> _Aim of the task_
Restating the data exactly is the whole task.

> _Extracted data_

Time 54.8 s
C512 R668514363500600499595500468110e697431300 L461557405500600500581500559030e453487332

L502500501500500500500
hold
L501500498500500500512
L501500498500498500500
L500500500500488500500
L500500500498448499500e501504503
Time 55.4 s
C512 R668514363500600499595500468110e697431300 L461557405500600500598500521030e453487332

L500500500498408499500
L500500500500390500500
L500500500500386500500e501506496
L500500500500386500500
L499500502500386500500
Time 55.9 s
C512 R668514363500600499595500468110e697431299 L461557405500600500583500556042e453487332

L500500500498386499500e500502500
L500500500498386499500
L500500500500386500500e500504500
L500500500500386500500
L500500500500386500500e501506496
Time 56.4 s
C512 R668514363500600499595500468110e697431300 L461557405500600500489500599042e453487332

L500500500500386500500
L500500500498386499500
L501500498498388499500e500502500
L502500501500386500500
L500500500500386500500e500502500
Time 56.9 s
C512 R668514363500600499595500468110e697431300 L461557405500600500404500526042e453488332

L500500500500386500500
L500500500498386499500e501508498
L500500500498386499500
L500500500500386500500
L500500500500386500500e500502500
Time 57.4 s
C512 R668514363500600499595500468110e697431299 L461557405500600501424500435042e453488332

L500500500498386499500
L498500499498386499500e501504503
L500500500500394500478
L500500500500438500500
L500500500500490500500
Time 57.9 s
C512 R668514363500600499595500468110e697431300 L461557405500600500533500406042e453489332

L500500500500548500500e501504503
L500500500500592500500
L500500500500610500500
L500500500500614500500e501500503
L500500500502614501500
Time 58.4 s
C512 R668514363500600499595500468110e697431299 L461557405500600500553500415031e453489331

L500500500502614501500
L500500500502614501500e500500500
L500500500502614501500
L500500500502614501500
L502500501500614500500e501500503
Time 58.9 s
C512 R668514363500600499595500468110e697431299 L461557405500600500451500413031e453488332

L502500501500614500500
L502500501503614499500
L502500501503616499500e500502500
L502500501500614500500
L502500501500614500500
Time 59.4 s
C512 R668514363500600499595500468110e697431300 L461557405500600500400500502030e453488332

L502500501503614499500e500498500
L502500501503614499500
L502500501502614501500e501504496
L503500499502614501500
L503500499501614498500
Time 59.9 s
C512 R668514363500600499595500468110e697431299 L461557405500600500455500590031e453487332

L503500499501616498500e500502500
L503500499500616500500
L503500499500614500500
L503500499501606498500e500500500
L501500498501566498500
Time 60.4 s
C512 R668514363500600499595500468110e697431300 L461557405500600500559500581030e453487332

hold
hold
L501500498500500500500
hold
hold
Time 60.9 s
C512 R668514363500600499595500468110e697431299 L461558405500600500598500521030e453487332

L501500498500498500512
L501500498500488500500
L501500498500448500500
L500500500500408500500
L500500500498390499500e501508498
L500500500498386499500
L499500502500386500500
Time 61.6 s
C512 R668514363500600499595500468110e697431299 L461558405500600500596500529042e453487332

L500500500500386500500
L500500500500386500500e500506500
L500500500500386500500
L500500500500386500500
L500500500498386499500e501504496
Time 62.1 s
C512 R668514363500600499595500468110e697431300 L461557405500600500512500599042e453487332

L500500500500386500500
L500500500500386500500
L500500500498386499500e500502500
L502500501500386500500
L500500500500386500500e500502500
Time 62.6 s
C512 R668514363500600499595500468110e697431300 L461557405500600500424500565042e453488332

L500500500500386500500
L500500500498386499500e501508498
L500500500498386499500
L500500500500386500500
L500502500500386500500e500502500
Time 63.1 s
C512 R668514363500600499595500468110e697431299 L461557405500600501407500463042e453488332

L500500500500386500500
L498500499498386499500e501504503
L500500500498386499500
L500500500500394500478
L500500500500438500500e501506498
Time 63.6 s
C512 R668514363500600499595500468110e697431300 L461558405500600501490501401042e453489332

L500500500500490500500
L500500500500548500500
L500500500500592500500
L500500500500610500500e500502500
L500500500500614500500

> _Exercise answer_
Time 54.8 s
C512 R668514363500600499595500468110e697431300 L461557405500600500581500559030e453487332

L502500501500500500500
hold
L501500498500500500512
L501500498500498500500
L500500500500488500500
L500500500498448499500e501504503
Time 55.4 s
C512 R668514363500600499595500468110e697431300 L461557405500600500598500521030e453487332

L500500500498408499500
L500500500500390500500
L500500500500386500500e501506496
L500500500500386500500
L499500502500386500500
Time 55.9 s
C512 R668514363500600499595500468110e697431299 L461557405500600500583500556042e453487332

L500500500498386499500e500502500
L500500500498386499500
L500500500500386500500e500504500
L500500500500386500500
L500500500500386500500e501506496
Time 56.4 s
C512 R668514363500600499595500468110e697431300 L461557405500600500489500599042e453487332

L500500500500386500500
L500500500498386499500
L501500498498388499500e500502500
L502500501500386500500
L500500500500386500500e500502500
Time 56.9 s
C512 R668514363500600499595500468110e697431300 L461557405500600500404500526042e453488332

L500500500500386500500
L500500500498386499500e501508498
L500500500498386499500
L500500500500386500500
L500500500500386500500e500502500
Time 57.4 s
C512 R668514363500600499595500468110e697431299 L461557405500600501424500435042e453488332

L500500500498386499500
L498500499498386499500e501504503
L500500500500394500478
L500500500500438500500
L500500500500490500500
Time 57.9 s
C512 R668514363500600499595500468110e697431300 L461557405500600500533500406042e453489332

L500500500500548500500e501504503
L500500500500592500500
L500500500500610500500
L500500500500614500500e501500503
L500500500502614501500
Time 58.4 s
C512 R668514363500600499595500468110e697431299 L461557405500600500553500415031e453489331

L500500500502614501500
L500500500502614501500e500500500
L500500500502614501500
L500500500502614501500
L502500501500614500500e501500503
Time 58.9 s
C512 R668514363500600499595500468110e697431299 L461557405500600500451500413031e453488332

L502500501500614500500
L502500501503614499500
L502500501503616499500e500502500
L502500501500614500500
L502500501500614500500
Time 59.4 s
C512 R668514363500600499595500468110e697431300 L461557405500600500400500502030e453488332

L502500501503614499500e500498500
L502500501503614499500
L502500501502614501500e501504496
L503500499502614501500
L503500499501614498500
Time 59.9 s
C512 R668514363500600499595500468110e697431299 L461557405500600500455500590031e453487332

L503500499501616498500e500502500
L503500499500616500500
L503500499500614500500
L503500499501606498500e500500500
L501500498501566498500
Time 60.4 s
C512 R668514363500600499595500468110e697431300 L461557405500600500559500581030e453487332

hold
hold
L501500498500500500500
hold
hold
Time 60.9 s
C512 R668514363500600499595500468110e697431299 L461558405500600500598500521030e453487332

L501500498500498500512
L501500498500488500500
L501500498500448500500
L500500500500408500500
L500500500498390499500e501508498
L500500500498386499500
L499500502500386500500
Time 61.6 s
C512 R668514363500600499595500468110e697431299 L461558405500600500596500529042e453487332

L500500500500386500500
L500500500500386500500e500506500
L500500500500386500500
L500500500500386500500
L500500500498386499500e501504496
Time 62.1 s
C512 R668514363500600499595500468110e697431300 L461557405500600500512500599042e453487332

L500500500500386500500
L500500500500386500500
L500500500498386499500e500502500
L502500501500386500500
L500500500500386500500e500502500
Time 62.6 s
C512 R668514363500600499595500468110e697431300 L461557405500600500424500565042e453488332

L500500500500386500500
L500500500498386499500e501508498
L500500500498386499500
L500500500500386500500
L500502500500386500500e500502500
Time 63.1 s
C512 R668514363500600499595500468110e697431299 L461557405500600501407500463042e453488332

L500500500500386500500
L498500499498386499500e501504503
L500500500498386499500
L500500500500394500478
L500500500500438500500e501506498
Time 63.6 s
C512 R668514363500600499595500468110e697431300 L461558405500600501490501401042e453489332

L500500500500490500500
L500500500500548500500
L500500500500592500500
L500500500500610500500e500502500
L500500500500614500500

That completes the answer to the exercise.